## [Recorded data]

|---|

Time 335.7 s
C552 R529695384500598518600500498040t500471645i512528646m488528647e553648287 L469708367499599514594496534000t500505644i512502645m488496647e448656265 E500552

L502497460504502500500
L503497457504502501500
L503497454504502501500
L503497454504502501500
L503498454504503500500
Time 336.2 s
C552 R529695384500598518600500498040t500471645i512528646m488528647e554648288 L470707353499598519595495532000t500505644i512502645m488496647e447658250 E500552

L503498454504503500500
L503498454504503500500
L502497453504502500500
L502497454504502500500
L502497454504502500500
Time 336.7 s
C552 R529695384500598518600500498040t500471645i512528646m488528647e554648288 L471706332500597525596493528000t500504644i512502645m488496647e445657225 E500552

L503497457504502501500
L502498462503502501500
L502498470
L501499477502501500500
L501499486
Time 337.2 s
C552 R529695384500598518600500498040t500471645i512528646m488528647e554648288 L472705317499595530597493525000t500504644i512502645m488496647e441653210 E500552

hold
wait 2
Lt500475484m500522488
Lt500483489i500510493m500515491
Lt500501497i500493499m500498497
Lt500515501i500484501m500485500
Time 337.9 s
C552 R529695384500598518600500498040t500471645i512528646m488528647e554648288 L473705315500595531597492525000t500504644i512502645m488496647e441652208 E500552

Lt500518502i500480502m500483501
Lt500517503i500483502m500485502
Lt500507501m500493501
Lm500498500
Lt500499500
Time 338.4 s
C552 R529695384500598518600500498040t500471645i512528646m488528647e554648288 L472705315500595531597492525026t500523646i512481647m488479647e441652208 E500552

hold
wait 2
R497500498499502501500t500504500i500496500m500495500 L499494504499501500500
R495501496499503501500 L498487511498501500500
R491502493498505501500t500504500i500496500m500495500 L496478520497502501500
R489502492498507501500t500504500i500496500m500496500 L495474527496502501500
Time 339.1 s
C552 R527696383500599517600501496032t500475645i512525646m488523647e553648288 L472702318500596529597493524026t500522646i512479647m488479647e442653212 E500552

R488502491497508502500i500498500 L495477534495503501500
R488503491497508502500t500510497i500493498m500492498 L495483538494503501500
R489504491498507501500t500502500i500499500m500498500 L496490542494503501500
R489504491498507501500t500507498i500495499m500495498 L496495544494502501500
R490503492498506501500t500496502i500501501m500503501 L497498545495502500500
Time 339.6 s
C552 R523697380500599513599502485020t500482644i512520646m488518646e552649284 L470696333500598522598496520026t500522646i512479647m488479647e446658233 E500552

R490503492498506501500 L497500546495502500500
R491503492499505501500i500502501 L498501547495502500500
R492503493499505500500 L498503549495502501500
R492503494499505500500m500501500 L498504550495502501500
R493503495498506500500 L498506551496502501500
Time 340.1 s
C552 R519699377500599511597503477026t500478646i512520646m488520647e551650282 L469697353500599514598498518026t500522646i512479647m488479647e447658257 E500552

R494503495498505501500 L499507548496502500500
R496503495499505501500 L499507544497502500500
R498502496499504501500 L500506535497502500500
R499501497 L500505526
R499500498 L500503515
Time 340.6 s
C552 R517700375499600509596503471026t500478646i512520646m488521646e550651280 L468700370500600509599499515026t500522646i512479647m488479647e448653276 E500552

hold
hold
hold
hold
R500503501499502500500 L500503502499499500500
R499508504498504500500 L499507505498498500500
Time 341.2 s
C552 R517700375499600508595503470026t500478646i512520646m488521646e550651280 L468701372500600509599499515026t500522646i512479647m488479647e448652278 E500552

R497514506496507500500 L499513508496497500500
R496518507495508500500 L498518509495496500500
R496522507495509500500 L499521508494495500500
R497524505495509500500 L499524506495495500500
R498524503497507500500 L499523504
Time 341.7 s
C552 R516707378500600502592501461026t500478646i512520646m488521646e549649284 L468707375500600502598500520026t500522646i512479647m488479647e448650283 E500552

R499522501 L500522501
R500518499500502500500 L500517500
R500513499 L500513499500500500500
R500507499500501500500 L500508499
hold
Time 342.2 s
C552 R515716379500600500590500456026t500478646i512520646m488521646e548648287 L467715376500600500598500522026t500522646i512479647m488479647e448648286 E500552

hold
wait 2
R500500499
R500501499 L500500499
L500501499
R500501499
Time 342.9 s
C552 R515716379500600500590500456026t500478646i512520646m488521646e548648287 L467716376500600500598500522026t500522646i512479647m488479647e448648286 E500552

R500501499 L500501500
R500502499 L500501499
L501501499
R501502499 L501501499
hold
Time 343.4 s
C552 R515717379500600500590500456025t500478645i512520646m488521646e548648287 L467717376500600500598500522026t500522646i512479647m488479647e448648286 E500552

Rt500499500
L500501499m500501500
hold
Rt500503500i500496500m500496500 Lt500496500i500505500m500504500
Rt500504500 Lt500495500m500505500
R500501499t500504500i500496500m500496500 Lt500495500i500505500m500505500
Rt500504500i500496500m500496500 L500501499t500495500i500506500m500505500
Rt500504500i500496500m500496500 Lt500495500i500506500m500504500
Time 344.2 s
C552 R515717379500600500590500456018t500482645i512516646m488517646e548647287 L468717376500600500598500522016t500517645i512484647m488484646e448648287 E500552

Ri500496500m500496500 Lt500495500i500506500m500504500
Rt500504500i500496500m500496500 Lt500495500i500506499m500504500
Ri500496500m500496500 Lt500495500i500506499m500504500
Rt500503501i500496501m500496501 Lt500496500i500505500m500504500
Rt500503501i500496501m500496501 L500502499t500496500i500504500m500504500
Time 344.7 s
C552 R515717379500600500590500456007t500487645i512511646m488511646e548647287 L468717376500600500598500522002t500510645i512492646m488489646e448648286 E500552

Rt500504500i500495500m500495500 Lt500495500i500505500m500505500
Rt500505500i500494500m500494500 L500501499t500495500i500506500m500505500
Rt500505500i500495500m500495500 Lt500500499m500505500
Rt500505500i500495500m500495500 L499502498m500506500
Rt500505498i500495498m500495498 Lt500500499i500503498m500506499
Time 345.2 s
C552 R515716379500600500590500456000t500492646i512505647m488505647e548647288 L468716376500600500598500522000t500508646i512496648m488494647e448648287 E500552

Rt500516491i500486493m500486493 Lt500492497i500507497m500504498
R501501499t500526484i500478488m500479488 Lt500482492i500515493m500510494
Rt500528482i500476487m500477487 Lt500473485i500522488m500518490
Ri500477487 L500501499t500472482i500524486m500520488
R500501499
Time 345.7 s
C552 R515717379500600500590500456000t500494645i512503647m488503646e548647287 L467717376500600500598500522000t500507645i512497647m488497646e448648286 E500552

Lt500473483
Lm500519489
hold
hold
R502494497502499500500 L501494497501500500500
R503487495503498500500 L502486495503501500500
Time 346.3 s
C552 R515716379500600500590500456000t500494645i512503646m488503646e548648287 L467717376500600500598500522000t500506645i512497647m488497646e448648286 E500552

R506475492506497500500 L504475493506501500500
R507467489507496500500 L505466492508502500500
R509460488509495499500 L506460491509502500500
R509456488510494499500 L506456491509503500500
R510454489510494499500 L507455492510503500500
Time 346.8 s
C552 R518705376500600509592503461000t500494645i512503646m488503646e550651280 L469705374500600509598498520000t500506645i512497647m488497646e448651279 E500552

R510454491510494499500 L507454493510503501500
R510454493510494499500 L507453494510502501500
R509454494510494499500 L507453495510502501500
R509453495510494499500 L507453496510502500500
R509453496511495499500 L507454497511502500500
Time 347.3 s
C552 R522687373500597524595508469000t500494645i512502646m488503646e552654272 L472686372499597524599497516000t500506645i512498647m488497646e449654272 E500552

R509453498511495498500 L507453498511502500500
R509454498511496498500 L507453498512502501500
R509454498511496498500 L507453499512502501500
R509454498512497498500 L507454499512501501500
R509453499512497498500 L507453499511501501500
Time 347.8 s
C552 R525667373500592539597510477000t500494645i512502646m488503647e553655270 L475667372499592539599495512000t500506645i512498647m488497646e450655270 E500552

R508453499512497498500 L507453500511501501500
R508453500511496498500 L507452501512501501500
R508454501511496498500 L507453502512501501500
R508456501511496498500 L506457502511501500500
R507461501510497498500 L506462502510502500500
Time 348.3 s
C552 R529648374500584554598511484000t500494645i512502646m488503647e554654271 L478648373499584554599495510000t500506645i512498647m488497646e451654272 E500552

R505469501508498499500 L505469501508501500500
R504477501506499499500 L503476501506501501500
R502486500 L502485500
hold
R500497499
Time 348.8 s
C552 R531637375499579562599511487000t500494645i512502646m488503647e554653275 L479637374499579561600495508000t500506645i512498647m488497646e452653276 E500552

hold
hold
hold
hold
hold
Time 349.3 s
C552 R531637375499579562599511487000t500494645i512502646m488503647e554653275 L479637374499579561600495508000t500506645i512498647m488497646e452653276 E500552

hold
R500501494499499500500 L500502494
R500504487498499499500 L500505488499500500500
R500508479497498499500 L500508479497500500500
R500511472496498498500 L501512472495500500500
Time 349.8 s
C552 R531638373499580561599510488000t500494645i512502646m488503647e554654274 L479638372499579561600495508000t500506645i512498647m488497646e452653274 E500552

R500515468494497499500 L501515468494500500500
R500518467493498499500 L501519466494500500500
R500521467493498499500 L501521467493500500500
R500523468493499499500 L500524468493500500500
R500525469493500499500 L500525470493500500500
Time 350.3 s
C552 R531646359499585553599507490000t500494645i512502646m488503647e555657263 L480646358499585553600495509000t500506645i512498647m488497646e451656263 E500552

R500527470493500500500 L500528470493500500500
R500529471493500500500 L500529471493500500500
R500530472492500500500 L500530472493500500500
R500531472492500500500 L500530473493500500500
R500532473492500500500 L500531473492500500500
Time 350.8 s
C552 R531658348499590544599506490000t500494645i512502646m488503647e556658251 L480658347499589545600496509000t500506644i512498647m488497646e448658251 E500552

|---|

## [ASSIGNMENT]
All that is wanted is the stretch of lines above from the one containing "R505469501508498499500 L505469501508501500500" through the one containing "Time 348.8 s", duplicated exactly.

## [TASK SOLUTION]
R505469501508498499500 L505469501508501500500
R504477501506499499500 L503476501506501501500
R502486500 L502485500
hold
R500497499
Time 348.8 s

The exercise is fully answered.